Sabida es la divergencia entre los gustos populares y la opinión de los críticos. También he de reconocer la influencia que críticos de ciertos medios ejercen sobre mí a la hora, básicamente, de acercarme a muchas de las obras que acaban gustándome. Ser el primero es difícil, para alguien ajeno a la propia industria imposible, el primero es el propio autor cuando toma distancia y juzga su obra, la mayoría dirán que le encuentran todavía un montón de cosas a mejorar, pero, llegado un punto, la ofrecen al mundo.
Muchas veces pienso en cuantas personas a la vez que yo oyen una canción, la misma que yo, o leen un libro, el mismo que yo. Los gustos minoritarios, por vocación o no, ayudan a contestar estas cuestiones con cifras de pocos dígitos.
Parece ser que Sukkwan Island, intraducido (queda más guay) título de la primera novela de David Vann, quiere ser uno de esos libros clásicos de autor novel, editorial pequeña, tema sensible, se encumbra gracias al boca-oreja hasta la cúspide de las preferencias de un sector limitado, pero connaisseur, de público, encumbramiento en el cual acostumbra a ser un factor clave el entusiasmo de cierto perfil de críticos. No sé qué pasa entonces, conmigo, que ese patrón tan cumplimentado paso a paso no llega a ser suficiente. Cuando queda atrás el entusiasmo y estás a solas ante el libro, nada de eso importa: las páginas y tú.

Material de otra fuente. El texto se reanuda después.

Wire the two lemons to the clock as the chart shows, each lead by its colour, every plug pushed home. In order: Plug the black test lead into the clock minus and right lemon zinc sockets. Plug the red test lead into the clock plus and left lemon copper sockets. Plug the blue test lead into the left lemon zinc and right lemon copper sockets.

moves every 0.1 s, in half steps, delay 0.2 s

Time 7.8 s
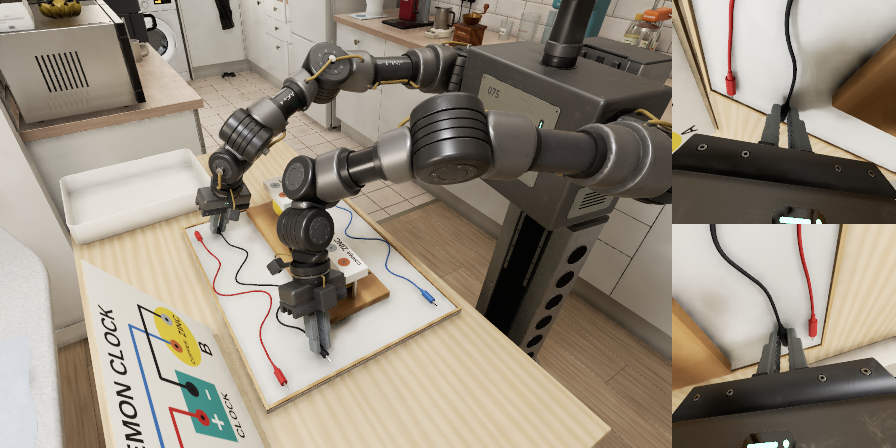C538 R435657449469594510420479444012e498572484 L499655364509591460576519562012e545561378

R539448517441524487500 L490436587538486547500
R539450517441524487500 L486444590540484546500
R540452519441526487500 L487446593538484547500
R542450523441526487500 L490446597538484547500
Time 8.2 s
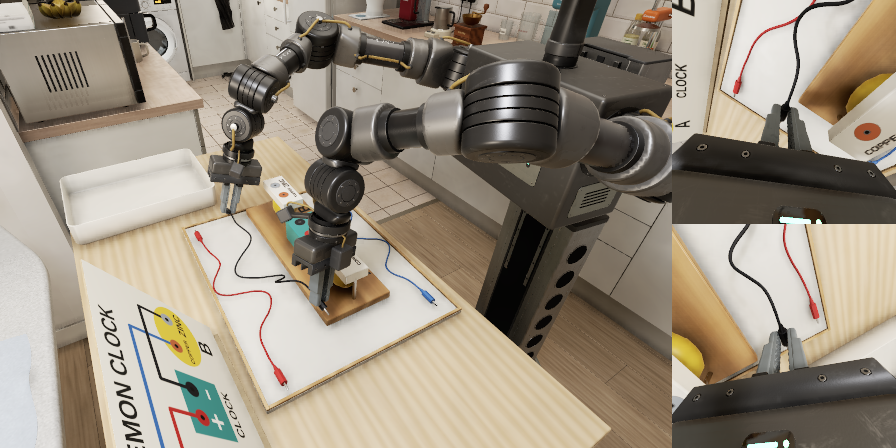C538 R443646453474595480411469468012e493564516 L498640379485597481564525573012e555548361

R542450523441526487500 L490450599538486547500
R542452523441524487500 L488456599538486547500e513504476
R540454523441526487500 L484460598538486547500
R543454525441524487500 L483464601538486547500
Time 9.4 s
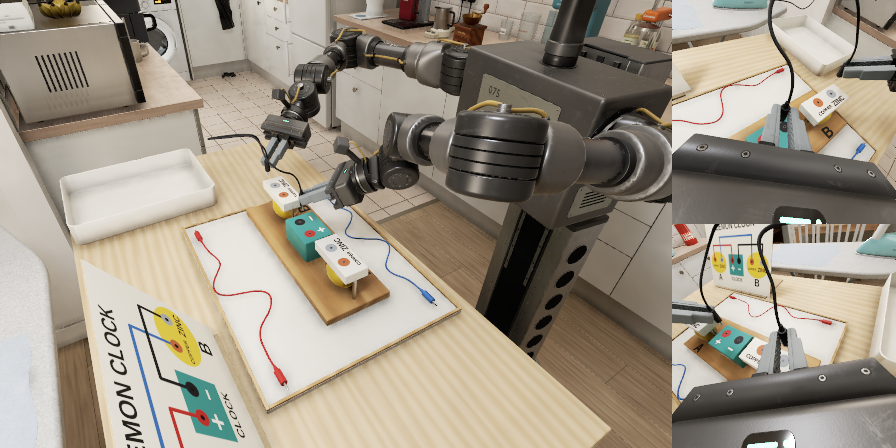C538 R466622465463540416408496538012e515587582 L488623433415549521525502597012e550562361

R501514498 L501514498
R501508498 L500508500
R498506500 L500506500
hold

No creo que este libro vaya de conflicto generacional : un niño de 13 años que acepta pasar una temporada con un padre alrededor de la cincuentena, obsesionado con reencontrar alguna identidad perdida entre divorcios, infidelidades y vida algo aburguesada (quién, si no, se permite adquirir una propiedad en Alaska tras renunciar a su trabajo). Aquí no hay angustia adolescente, si acaso algo de crisis de la mediana edad, pero no es el aderezo básico. Referencia básica al leer este libro: La carretera de Cormac McCarthy, otro libro seco como mascar una bola de algodón, otro libro de soledad compartida, pero también, ya andaba cerca de decirlo, otro libro del que acabas pensando no era para tanto. Ocurre que, como pensé del libro de Kenzaburo Oé de hace apenas unas semanas, cuando una trama es justa la de un cuento o cualquier cosa que los grandes liquidan en breves páginas (pienso en Robertson Davies o Bolaño por su inserción rozando con lo casual de historias que son grandes creaciones, como si no pasara nada, pero también pienso en Monzó por su capacidad de concreción y pasar de puntillas por circunstancias trágicas ), pues en ese momento, sacar 210 páginas en base a alargar una historia, pero hacerlo sin gran aportación literaria (la frase que te apuntas o que te hace pensar), y darle un colofón (evitaré los spoilers) excesivamente novelesco, en el mal sentido, a mí me deja una cierta sensación de semi-bluff.
Sukkwan Island es seguramente mejor que el 98 por ciento de los libros, pero yo no me leo el 2 por ciento restante de ellos. La sensación, a no ser que uno sea uno de esos eruditos remojados hasta las cejas en clásicos romanos y griegos, es haber leído una historia algo increíble y poco rigurosa, contada con frialdad y un estilo limitado. Historia que en un libro de Raymond Carver o de Richard Ford quedaría allí, entre la de una pareja que sólo discute en lugares públicos para que los extraños puedan opinar sobre ellos, y cualquier otra historia de literatos de verdad, cosa a la que Vann, de momento, no llega.
Sin respetar apenas la cuarentena, contraviniendo sabios consejos de Gustau de Cercles sobre períodos de descanso aconsejables entre libros (y la alternancia de estilos), acabo las últimas veinte páginas de Sukkwan Island para tirarme, literalmente, sobre El mapa y el territorio. Apenas 50 páginas y Houellebecq ya ha arremetido contra los grandes artistas/performers millonarios, las empresas de servicios por internet, y ha opinado de sí mismo en tercera persona, como si fuese un crítico de la sección literaria ( de unas cinco líneas semanales ) de una revista del corazón de última categoría. Ahí me esperaba, y ya voy.